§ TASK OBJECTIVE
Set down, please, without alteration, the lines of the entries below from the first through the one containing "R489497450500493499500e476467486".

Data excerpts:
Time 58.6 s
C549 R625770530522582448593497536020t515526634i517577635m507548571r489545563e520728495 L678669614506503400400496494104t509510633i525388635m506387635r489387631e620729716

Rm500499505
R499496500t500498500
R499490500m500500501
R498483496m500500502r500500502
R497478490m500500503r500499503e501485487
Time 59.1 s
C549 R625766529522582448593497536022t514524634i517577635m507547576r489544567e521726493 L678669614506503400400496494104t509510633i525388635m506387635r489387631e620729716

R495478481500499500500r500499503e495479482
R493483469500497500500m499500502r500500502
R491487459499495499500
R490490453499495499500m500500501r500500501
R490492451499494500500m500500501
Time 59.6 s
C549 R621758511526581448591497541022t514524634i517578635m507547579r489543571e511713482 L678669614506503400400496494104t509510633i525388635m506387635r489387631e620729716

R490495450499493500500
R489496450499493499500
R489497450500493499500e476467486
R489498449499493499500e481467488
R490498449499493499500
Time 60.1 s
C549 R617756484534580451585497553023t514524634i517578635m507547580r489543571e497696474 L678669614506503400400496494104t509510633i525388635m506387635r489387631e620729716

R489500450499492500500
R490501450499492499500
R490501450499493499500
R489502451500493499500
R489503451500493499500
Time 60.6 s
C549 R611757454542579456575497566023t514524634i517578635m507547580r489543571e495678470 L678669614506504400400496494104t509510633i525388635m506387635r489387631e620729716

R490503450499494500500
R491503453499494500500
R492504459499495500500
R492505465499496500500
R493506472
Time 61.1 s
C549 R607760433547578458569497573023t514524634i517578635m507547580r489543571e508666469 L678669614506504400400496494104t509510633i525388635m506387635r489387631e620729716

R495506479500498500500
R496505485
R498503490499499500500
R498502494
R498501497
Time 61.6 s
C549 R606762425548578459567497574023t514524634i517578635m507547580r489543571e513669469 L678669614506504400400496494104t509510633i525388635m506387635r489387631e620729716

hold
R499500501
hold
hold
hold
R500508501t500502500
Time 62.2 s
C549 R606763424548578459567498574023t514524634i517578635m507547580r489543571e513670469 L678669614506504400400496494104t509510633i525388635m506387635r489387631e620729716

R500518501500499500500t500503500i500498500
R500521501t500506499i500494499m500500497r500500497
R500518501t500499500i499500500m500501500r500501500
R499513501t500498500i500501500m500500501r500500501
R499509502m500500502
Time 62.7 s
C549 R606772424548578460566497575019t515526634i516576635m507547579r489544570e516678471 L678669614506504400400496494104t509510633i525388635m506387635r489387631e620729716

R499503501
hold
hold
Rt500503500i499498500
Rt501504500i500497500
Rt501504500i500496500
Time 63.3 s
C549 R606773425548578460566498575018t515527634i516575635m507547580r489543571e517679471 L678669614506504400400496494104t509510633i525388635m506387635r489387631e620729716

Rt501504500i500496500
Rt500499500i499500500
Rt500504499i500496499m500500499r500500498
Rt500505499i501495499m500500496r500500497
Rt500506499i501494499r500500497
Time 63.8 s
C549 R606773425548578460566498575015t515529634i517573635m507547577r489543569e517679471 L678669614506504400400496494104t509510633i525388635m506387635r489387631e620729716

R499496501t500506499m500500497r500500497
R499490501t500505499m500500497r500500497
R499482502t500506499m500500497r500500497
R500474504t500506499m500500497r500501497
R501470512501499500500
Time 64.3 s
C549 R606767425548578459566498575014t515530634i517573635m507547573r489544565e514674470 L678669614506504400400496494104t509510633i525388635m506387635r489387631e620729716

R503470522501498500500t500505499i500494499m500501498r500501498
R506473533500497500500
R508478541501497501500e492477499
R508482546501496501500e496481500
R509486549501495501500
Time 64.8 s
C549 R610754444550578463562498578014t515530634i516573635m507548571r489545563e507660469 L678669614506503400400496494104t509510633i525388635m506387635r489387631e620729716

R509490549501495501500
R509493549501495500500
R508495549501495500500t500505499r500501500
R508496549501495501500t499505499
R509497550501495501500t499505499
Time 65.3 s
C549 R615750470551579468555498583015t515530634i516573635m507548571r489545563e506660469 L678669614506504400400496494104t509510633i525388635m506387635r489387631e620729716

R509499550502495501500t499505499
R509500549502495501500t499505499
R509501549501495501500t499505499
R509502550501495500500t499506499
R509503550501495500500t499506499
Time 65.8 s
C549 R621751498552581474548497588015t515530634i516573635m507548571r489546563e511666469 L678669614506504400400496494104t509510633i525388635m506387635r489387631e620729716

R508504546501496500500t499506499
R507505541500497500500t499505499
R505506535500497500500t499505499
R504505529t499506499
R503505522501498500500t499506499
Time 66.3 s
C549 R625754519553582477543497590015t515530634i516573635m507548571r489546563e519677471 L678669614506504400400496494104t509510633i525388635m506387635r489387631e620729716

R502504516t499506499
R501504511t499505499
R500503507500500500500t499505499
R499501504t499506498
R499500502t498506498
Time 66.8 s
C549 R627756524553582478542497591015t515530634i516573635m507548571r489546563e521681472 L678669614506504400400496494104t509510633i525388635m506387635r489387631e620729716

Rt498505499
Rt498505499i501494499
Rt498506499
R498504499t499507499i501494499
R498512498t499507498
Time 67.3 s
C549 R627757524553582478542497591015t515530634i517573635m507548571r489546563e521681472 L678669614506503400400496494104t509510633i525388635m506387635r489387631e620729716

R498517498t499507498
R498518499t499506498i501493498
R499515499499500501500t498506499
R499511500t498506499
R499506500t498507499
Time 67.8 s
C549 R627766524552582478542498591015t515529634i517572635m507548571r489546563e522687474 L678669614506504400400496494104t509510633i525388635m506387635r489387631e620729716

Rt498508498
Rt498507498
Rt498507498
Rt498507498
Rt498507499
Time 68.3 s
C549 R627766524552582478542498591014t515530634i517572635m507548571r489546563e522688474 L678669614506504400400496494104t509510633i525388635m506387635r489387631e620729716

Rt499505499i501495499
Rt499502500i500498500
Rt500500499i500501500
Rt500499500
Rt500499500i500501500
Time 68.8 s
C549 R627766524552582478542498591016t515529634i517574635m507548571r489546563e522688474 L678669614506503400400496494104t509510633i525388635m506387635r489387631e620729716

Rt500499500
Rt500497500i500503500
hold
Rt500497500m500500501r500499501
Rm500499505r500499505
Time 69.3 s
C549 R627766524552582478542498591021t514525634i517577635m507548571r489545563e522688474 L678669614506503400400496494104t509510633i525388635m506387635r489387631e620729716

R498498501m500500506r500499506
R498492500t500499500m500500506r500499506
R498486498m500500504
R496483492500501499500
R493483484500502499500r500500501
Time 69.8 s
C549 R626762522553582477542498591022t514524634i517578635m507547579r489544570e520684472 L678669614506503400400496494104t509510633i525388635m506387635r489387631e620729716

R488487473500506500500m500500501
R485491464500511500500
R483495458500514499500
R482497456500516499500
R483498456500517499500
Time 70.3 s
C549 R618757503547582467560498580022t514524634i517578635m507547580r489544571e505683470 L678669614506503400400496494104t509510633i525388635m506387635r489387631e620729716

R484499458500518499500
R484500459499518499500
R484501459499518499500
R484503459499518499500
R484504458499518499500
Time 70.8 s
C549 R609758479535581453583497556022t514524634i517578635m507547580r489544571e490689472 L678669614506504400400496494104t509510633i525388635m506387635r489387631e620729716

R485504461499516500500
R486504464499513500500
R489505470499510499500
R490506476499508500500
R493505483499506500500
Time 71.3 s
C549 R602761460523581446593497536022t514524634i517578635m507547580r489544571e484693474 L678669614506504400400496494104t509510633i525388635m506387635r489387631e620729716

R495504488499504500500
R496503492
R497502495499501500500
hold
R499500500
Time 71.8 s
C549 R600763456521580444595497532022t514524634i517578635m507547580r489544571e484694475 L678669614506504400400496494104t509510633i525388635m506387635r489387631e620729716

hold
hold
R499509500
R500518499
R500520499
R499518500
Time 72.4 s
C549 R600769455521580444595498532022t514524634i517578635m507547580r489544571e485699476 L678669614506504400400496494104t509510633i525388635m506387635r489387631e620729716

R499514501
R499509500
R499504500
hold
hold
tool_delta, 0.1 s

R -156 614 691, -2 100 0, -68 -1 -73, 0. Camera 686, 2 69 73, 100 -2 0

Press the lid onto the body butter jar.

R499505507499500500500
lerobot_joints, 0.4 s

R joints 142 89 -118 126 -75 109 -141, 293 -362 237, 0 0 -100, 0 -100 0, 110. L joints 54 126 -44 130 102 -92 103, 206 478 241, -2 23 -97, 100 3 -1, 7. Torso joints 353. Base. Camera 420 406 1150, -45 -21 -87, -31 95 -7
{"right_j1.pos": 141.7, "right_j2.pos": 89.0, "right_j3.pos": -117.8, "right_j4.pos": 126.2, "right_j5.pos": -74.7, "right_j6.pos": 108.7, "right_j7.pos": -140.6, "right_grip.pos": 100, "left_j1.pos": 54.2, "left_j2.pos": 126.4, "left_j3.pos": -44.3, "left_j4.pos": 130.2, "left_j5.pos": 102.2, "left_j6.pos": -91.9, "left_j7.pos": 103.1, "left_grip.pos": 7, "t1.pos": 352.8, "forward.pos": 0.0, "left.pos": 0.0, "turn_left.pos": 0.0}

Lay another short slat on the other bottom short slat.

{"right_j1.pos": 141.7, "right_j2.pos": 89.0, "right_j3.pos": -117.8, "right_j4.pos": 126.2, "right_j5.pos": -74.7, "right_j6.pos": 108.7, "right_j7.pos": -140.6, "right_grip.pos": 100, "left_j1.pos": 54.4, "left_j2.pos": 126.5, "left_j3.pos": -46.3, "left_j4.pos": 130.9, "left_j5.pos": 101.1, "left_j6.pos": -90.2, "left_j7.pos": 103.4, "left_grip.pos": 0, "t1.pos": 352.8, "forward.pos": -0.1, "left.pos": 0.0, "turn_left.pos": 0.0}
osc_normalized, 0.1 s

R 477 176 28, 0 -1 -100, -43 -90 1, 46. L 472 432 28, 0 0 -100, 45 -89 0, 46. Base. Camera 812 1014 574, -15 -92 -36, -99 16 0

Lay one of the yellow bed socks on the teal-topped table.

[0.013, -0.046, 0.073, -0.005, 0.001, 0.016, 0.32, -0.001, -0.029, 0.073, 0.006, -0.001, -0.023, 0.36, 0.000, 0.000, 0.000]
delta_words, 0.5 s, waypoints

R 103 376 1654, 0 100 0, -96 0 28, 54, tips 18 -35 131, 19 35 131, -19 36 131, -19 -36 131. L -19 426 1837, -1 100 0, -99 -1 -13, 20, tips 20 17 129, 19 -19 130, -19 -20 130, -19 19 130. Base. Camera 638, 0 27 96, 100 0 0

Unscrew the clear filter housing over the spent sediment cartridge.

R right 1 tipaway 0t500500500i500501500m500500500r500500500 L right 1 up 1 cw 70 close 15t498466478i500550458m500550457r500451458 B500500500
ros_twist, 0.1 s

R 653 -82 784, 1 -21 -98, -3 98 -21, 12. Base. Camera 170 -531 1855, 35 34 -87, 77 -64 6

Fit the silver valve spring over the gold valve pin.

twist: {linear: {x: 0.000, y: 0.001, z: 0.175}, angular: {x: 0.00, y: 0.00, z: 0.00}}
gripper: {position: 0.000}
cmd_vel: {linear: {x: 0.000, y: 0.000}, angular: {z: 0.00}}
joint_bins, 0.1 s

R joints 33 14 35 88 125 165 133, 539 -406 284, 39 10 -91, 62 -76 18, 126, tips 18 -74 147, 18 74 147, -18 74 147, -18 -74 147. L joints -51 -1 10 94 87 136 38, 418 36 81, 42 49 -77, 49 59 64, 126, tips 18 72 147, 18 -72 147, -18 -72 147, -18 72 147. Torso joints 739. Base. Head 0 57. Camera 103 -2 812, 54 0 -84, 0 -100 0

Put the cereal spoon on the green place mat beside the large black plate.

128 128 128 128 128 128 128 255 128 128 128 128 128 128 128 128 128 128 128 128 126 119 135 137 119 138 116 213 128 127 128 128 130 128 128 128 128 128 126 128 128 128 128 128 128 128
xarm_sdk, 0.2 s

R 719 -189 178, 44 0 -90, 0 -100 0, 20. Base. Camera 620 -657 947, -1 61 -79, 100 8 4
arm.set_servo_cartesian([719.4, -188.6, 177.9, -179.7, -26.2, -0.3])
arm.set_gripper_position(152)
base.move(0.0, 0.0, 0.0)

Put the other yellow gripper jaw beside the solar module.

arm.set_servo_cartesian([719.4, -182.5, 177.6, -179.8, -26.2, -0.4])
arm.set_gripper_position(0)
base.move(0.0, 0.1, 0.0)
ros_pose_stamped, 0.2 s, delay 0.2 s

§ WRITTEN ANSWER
Time 58.6 s
C549 R625770530522582448593497536020t515526634i517577635m507548571r489545563e520728495 L678669614506503400400496494104t509510633i525388635m506387635r489387631e620729716

Rm500499505
R499496500t500498500
R499490500m500500501
R498483496m500500502r500500502
R497478490m500500503r500499503e501485487
Time 59.1 s
C549 R625766529522582448593497536022t514524634i517577635m507547576r489544567e521726493 L678669614506503400400496494104t509510633i525388635m506387635r489387631e620729716

R495478481500499500500r500499503e495479482
R493483469500497500500m499500502r500500502
R491487459499495499500
R490490453499495499500m500500501r500500501
R490492451499494500500m500500501
Time 59.6 s
C549 R621758511526581448591497541022t514524634i517578635m507547579r489543571e511713482 L678669614506503400400496494104t509510633i525388635m506387635r489387631e620729716

R490495450499493500500
R489496450499493499500
R489497450500493499500e476467486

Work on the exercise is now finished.